出来上がる作品は、オブジェで、何かの役に立つようなものではない。
そういう事を、もう何十年と続けている芸術家と堀川の会話。
聞いていて、ハラハラしたけれど、新鮮だった。
堀川がそこで何を感じて、自分がどう演劇と向き合ってきていたかに繋がるかはわからないけれど。
石屋さんも、少し嬉しそうだった。

その後、畑を見ると、まだおじいさんは農作業を続けていた。
何を植えているかはわからないけれど、もう3列目に入っていた。
諦めて、そのままお宅に向かった。
奥様がいらっしゃるからだ。
尻尾を振って犬がなく玄関で呼び鈴を鳴らすと、小さいおばあちゃんが更に小さく腰を曲げて来てくださった。

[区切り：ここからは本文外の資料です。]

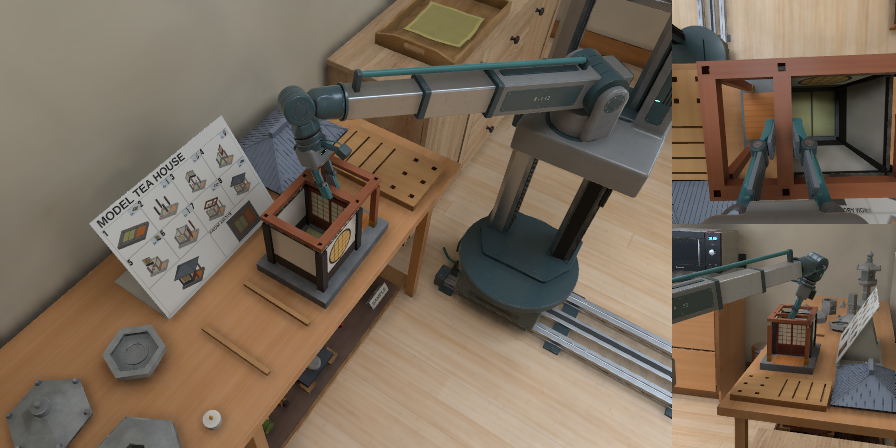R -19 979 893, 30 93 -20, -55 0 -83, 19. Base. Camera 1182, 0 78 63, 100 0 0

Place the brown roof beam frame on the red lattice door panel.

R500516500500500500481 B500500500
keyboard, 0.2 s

映画で土地の一部を利用させていただきたい旨をもう一度伝える。
おじいさん、その後、なんか言ってました?ダメだって?と、優しい笑顔で答えてくれる。
舞台のDVDを渡そうとすると、そういう機械が何もないんですよと言う。
買ってきたおはぎをお彼岸ですから・・・と手渡すと、いんですよ・・・なんて言ってくれる。
なんだか立っているのがつらいんじゃないかって心配すると。
立って止まっているとね。腰が曲がっているからちょっと辛いんですけどね。
畑にだって出てるんですよ。今日も草むしりをしようかと思ってたんです。
買い物なんか、バスに乗らないで歩いて行っちゃうんですよ。待つより早いかなって・・・。
そんな風に笑顔で話してくれる。
どこにも拒絶感なんかない。
笑顔で話した後、おはぎを受け取ってくれる。

ふと思うんだ。
オレオレ詐欺とかさ。
なんというか、物騒な世の中じゃない。
しらない人間が現れたら構えちゃうよね。
すぐに玄関を締めちゃうことだって出来ると思うんだ。
あんなふうに笑顔でおいらだったら話せるのかな?
不審者って思われないといいなって思ってたのがばかみたいに、話を聞いてくれたんだ。

撮影日が決まるまでに。
確実に候補地が増えればいいなと思っている。
あそこは、本当に素晴らしいロケーションだから、ぜひ候補地に加えたいなぁ。
時々、顔を出して。
いつか、農作業も手伝えたらなって思う。

梅はもう散っていたよ。

シナリオは進み。
候補地は増え。
そしてスタッフミーティングが始まる。
あれから一か月だ。

堀川が帰り、おいらは実家に向かう。
親父に線香を手向ける。
手を合わせて報告をする。お願いはしない。

春になったけど。
少し肌寒い。
posted by セブンガールズ映画化実行委員長 at 01:39| Comment(0) | 映画製作への道 | このブログの読者になる | 更新情報をチェックする

2016年03月21日

暑さ寒さも彼岸まで

シナリオは進む。
変わった部分だけでもまとめておかないとだ。
確実に、シナリオは進んでいる。
進んだ台本も、やはり、絵が思い浮かぶものだった。
場面をまとめて、登場人物の追加もまとめておこうと思う。

明けて今日はお彼岸だ。
親父に線香をあげよう。
親父が生きているうちに映画に出たかったなぁ。
もしそうなったら、なんて言っただろう。

春分の日から、昼夜の長さが逆転する。
正確にはそうじゃないらしいけれど。
古来から春分の日は天文学的に重要な日だった。
今も、記録に残らないほどの歴史があるような神社は、春分の日に境内にいると、丁度、鳥居の真ん中を太陽が昇るという。
山の上の神社は、古来より天文を確認する場でもあった証拠なのだそうだ。
暦や時間は、山の上の神社やお寺が知らせていた。

変わらない太陽と地球の関係。
公転と自転。
1000年前も100年前も、春分の日から、春がやってきた。
最近は、春分の日を過ぎてからも寒の戻りがあるから油断禁物だけどさ。
明確に明日から春だよ。ってお知らせは、なんとなく心が弾む。
街を歩けば、卒業式の格好を見かけるようになった。
後は、桜が舞うのを待つばかりだ。

彼岸。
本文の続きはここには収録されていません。